On the creaky table lay his script — its edges wrinkled, its ink smudged, its pages weary from endless rehearsals. Ravan picked it up again, running his thumb over the cover as though it were a sacred relic.

Title: "Winds of Tomorrow."

Role: Supporting Character — Young Detective, Scene 4.

A small role. Barely five minutes of screen time. But he had practiced every line, every pause, every breath.

And yet… they'd rejected him again.

His one hundredth audition.

He let out a short laugh — not out of humor, but disbelief. "Maybe that's it," he muttered, his voice hoarse. "Maybe this is my limit."

He leaned back, staring at the ceiling, replaying his life in flashes.

Orphaned at eight.

Graduated from a government college at twenty.

Working as a delivery boy, waiter, and part-time model between auditions.

He wasn't extraordinary, but he wasn't bad either. He could cry on cue. He could smile through pain. He had emotion — real emotion — the kind that couldn't be faked.

But the industry didn't care about that. They cared about faces that looked like posters, followers that filled feeds, and names that sold tickets.

He rubbed his temples. "I should've quit after the fiftieth one," he whispered. "Why did I think I could change anything?"

Yet even as he said it, he didn't believe it.

Because for him, movies weren't just stories — they were his only friends. They had raised him when no one else did. Through the screen, he had cried with heroes, laughed with fools, and dreamed with lovers he'd never meet.

He didn't want to be famous.

He just wanted to exist — to be seen.

Thunder rumbled outside, shaking the small window. Ravan flinched and glanced toward his outdated television. It was a bulky CRT set, a relic of the past, one of the few things he had bought from a secondhand shop years ago.

He reached for the remote and pressed the power button, but nothing happened. The red standby light stayed off.

"Not again," he groaned, tossing the remote aside. He crouched beside the TV and pressed the switch near the cable port, trying to turn it on manually. One hand on the switch, the other still clutching his script.

Another flash of lightning.

For a split second, everything turned white.

A thunderclap roared — so close it felt like the sky itself had fallen. The bulb above flickered violently, and then—

Snap.

A spark jumped from the switch. A sharp sting ran through Ravan's arm. His body froze mid-motion, the jolt crawling up to his chest like ice. The script in his hand fluttered, the pages catching the storm's light.
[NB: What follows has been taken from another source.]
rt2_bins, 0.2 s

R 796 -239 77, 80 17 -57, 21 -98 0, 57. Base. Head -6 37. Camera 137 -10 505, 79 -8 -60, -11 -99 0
He tried to pull away, but his body didn't listen. Pain exploded through him, yet his mind was oddly calm — distant. His vision blurred, colors bleeding into one another. He thought he heard the sound of static, like whispers through a broken radio.

And then silence.

He collapsed to the floor, motionless, the script still tightly clutched in his hand.

Outside, the storm raged on, uncaring.

---

When he opened his eyes, the world felt… wrong.

The air was colder, cleaner. The faint hum of the city was gone. No flickering light from the billboard outside. No distant horns. Only quiet — a quiet so complete it made his heartbeat sound deafening.

He tried to move, but his limbs felt heavy, as though submerged in water. The smell in the air was different — faintly metallic, faintly sweet.

He blinked, trying to adjust his sight.

The first thing he saw wasn't the stained ceiling of his apartment. It was a sky — vast, endless, painted in hues of violet and gold. Strange floating lights drifted through it like fireflies. And beneath him wasn't the hard floor, but soft grass that shimmered faintly under his fingers.

"What… the hell…" he whispered.

His hand twitched. The script was still there — clean, new, not a single crease or smudge. But the title had changed.

Title: "Soul Chronicle: Genesis of Dreams."

He stared, mouth slightly open. His pulse raced as if trying to catch up with what his mind refused to process.

"Is this… a dream?" he murmured.

The pages fluttered on their own, glowing faintly as the wind brushed past. The letters on the cover twisted, reshaping, until they formed new words — ones that made his heart stop.

'Welcome, Ravan. Your audition has been accepted.'

He froze.

The wind howled again, carrying whispers — faint, distant, yet familiar, like the voices of a thousand movie characters calling from the screens of his memories.